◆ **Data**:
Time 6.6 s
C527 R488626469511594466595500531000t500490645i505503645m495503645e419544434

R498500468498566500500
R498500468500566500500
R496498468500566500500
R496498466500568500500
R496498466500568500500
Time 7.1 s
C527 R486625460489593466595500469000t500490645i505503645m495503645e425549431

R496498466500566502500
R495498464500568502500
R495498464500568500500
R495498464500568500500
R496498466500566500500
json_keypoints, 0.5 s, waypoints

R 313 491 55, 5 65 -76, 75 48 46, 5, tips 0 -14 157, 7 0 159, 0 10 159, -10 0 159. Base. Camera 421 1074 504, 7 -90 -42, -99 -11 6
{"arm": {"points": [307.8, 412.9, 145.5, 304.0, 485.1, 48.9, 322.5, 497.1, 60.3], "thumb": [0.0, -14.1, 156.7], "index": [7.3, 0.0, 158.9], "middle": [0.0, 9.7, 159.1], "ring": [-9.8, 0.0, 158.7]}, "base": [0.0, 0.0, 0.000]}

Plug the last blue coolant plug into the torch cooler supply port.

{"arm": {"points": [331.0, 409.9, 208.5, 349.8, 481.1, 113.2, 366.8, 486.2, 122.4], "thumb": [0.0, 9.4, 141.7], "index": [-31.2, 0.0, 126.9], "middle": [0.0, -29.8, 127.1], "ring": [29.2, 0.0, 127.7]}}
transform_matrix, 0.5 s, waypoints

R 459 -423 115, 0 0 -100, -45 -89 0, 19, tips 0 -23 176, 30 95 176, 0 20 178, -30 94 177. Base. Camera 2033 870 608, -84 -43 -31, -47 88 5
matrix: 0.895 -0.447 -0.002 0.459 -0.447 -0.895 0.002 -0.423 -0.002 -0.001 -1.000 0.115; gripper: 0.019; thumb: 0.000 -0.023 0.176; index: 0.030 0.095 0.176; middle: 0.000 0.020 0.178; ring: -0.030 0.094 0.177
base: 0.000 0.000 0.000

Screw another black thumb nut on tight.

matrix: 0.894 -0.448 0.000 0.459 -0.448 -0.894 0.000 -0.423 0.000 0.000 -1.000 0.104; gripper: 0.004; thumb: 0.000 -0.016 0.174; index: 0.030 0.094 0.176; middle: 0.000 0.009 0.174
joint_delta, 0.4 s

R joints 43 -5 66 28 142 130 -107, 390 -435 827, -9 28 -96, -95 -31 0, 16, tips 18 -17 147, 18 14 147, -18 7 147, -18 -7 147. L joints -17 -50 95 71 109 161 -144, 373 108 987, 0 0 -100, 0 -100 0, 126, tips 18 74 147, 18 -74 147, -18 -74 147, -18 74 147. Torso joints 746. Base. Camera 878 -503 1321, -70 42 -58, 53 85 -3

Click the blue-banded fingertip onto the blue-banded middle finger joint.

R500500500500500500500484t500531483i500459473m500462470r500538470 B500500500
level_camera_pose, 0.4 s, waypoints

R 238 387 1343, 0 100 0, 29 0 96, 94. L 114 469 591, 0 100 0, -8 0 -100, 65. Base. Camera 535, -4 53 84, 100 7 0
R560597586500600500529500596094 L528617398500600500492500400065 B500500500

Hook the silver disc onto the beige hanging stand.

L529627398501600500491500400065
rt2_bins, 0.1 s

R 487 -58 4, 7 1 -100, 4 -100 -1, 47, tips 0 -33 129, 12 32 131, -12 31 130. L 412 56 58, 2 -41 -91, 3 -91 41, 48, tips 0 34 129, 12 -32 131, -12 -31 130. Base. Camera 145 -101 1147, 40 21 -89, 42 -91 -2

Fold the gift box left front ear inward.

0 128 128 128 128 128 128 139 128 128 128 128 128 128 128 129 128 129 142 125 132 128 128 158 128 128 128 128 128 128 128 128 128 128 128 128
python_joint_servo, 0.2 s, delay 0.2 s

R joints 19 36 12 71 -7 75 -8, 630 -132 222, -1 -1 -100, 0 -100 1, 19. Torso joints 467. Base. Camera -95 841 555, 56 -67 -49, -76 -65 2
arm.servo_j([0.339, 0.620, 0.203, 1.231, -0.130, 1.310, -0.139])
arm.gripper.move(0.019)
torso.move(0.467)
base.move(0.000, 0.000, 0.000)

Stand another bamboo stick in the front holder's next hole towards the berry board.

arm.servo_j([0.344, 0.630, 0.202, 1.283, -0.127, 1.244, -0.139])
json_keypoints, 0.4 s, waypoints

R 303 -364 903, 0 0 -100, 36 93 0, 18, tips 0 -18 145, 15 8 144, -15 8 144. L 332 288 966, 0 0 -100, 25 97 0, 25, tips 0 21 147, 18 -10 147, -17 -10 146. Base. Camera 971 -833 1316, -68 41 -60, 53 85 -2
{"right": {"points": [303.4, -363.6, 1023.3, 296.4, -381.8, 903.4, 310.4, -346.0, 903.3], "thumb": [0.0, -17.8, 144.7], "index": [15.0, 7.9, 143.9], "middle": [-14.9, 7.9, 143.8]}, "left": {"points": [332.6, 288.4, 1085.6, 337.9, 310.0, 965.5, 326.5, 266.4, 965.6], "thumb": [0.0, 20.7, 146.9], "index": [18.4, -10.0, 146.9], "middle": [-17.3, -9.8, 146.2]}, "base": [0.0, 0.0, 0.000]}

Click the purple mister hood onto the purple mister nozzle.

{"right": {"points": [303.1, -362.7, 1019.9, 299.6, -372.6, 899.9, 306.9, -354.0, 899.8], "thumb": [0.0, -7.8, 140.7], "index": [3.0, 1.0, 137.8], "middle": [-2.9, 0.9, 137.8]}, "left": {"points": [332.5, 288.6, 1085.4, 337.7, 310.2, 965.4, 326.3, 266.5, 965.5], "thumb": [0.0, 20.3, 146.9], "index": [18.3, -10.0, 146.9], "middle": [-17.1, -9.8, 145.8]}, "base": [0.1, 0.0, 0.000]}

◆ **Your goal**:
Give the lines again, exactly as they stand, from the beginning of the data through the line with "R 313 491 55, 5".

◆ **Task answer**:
Time 6.6 s
C527 R488626469511594466595500531000t500490645i505503645m495503645e419544434

R498500468498566500500
R498500468500566500500
R496498468500566500500
R496498466500568500500
R496498466500568500500
Time 7.1 s
C527 R486625460489593466595500469000t500490645i505503645m495503645e425549431

R496498466500566502500
R495498464500568502500
R495498464500568500500
R495498464500568500500
R496498466500566500500
json_keypoints, 0.5 s, waypoints

R 313 491 55, 5 65 -76, 75 48 46, 5, tips 0 -14 157, 7 0 159, 0 10 159, -10 0 159. Base. Camera 421 1074 504, 7 -90 -42, -99 -11 6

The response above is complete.